BGP Additional-paths vs. Multipath

In the following post we're going to take a look at these two features: what are their purpose and in which situations can they be useful. They both provide high availability, but only BGP Multipath provides load balancing. Additional-paths is used to avoid sub-optimal routing in a Route Reflector (RR) environment.

BGP Additional-paths

What's the problem with the topology below? We have a Route Reflector (R1) which has five clients (R3, R5, R7, R8 and R9). So we have five BGP sessions between the edge routers and the RR, the edge routers don't have BGP neighborship with each other, they only receive/send prefixes to/from the RR. R10 advertises a single prefix 10.10.10.10/32 from AS 65002 in this topology.

BGP Add-path topology

So the RR receives the prefix from R3 (10.3.3.3) R5 (10.5.5.5) and R7 (10.7.7.7):

R1#show bgp ipv4 unicast | begin Net
     Network          Next Hop            Metric LocPrf Weight Path
 * i  10.10.10.10/32   10.7.7.7                 0    100      0 65002 i
 * i                   10.5.5.5                 0    100      0 65002 i
 *>i                   10.3.3.3                 0    100      0 65002 i

The RR, just like any other BGP router selects his best path to reach the destination.

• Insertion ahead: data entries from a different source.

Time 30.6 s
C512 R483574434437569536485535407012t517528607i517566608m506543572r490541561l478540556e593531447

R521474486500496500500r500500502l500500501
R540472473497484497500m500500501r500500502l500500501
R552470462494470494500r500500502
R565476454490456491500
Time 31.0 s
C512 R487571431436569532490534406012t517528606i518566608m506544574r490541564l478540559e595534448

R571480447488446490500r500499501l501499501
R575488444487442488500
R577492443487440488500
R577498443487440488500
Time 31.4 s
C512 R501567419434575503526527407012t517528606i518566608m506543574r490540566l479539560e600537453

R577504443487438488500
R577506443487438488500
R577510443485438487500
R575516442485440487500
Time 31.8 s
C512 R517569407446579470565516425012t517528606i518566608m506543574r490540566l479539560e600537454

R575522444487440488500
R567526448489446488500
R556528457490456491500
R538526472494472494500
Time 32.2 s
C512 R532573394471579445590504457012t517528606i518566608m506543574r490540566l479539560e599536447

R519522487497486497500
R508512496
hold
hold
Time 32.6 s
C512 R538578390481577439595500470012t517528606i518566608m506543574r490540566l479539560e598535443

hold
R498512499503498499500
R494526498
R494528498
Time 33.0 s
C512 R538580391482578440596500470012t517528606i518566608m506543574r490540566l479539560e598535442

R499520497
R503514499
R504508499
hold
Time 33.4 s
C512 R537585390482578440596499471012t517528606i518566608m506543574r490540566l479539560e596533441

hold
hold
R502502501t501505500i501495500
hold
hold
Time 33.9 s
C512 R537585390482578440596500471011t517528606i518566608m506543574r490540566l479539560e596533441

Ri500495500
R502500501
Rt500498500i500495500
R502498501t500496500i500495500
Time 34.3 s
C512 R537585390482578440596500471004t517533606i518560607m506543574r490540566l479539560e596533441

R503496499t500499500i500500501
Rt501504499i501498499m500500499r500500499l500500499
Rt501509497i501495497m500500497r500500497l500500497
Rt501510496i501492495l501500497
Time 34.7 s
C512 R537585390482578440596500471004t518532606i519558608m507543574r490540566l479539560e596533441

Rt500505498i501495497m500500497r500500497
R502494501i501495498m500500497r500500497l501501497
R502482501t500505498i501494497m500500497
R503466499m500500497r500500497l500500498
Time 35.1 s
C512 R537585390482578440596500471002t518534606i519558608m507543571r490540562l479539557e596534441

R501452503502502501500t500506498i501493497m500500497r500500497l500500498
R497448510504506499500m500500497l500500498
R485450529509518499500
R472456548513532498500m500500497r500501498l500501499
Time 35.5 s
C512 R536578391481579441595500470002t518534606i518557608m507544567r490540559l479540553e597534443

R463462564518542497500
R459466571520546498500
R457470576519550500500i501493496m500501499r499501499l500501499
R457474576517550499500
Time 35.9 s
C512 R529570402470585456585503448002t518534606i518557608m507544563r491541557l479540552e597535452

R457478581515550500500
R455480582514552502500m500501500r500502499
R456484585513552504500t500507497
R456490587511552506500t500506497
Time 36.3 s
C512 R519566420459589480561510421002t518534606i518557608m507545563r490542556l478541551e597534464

R1 chooses R3 as the exit point to reach AS 65002. Why did R1 choose R3? Basically all of the path attributes are the same, the IGP metric to reach the next-hop is the tiebreaker here:

R1#show bgp ipv4 unicast 10.10.10.10/32
BGP routing table entry for 10.10.10.10/32, version 2
Paths: (3 available, best #3, table default)
  Advertised to update-groups:
     1          2         
  Refresh Epoch 1
  65002, (Received from a RR-client)
    10.7.7.7 (metric 5) from 10.7.7.7 (10.7.7.7)
      Origin IGP, metric 0, localpref 100, valid, internal
      rx pathid: 0, tx pathid: 0
  Refresh Epoch 1
  65002, (Received from a RR-client)
    10.5.5.5 (metric 4) from 10.5.5.5 (10.5.5.5)
      Origin IGP, metric 0, localpref 100, valid, internal
      rx pathid: 0, tx pathid: 0
  Refresh Epoch 1
  65002, (Received from a RR-client)
    10.3.3.3 (metric 3) from 10.3.3.3 (10.3.3.3)
      Origin IGP, metric 0, localpref 100, valid, internal, best
      rx pathid: 0, tx pathid: 0x0

The lowest IGP metric (OSPF cost in this case) is preferred to reach the next-hop. R3 has the lowest metric (cost of 3), so R1 chooses 10.3.3.3 as the next-hop for his best path. What does R1 reflect to his RR-client? Only his best path with 10.3.3.3 as the next-hop:

R9#show bgp ipv4 unicast | begin Net
     Network          Next Hop            Metric LocPrf Weight Path
 *>i  10.10.10.10/32   10.3.3.3                 0    100      0 65002 i

R8#show bgp ipv4 unicast | begin Net
     Network          Next Hop            Metric LocPrf Weight Path
 *>i  10.10.10.10/32   10.3.3.3                 0    100      0 65002 i

R8 and R9 have no idea about that they could also use R5 and R7 as an exit point to reach AS 65002. So this results in suboptimal routing: for example if R9 wanted to reach AS 65002, we would use the following path R9 -> R4 -> R2 -> R3. (In my case R4 and R2 don't have route to 10.10.10.10/32 because they don't run BGP, so they would simply drop the packet in this case. That's not the point here. Image that we run MPLS in the core, and we provide an L3VPN service for AS 65002, in that case we would switch labels in the core, so the 'P' don't need to have the customer routes.) The point is that the RR only reflects the best path from HIS perspective to the edge routers. So the RR sends only ONE path, the other edge routers, R8 and R9 have no visibility of the other exit points such as R5 and R7.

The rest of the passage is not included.